See Putting constant data into program memory (PROGMEM) for more information. On a tiny sketch I found the following 346 bytes already in use:

  • 34 bytes for the HardwareSerial instance (Serial)
  • 64 bytes for the Serial transmit buffer
  • 64 bytes for the Serial receive buffer
  • 4 bytes for the Serial transmit buffer head and tail pointers
  • 4 bytes for the Serial receive buffer head and tail pointers
  • 9 bytes for keeping track of millis / micros
  • 4 bytes for memory allocation (__malloc_heap_start, __malloc_margin)
  • 128 bytes for the heap safety margin
  • 6 bytes for a few nested function calls (main -> setup -> getFreeMemory)
  • 16 bytes for the compiler vtable for HardwareSerial
  • 4 bytes for variables __brkval and __flp (used in memdebug)
  • 2 bytes pushed onto the stack in main (to save registers)
  • 2 bytes pushed onto the stack in setup (to save registers)
  • 4 bytes pushed onto the stack in getFreeMemory (to save registers)
  • 1 byte because the stack pointer starts at 0x8FF rather than 0x900

The sketch on my page used dynamic memory allocation so it used a bit more than yours does (for keeping track of it).

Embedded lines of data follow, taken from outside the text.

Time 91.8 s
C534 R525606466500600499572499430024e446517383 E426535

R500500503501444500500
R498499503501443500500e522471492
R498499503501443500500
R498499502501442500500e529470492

Once it starts printing gibberish or looping (that means it prints something and starts again from the beginning of the program) I know I have run out of SRAM

I'm a bit puzzled by all the new/delete you are doing. Why do that? For example:

byte *E;
E = new byte[48/8];  
for(size_t i = 0; i < 48; i++){
    insertBit( E, i, bitValue( R, E_BIT[i]-1 ) );
}

// XOR Kn and  E(Rn-1)
byte KxorE[48/8]; 
for (size_t i = 0; i < 48; i++){
    insertBit( KxorE, i, bitValue( K, i ) ^ bitValue( E, i ) );
}
delete[] E;

Massive amounts of dynamic memory allocation may fragment memory. Can't you rewrite to not do that? You can pass arrays by reference, it just seems weird (and slow) to do all that allocation.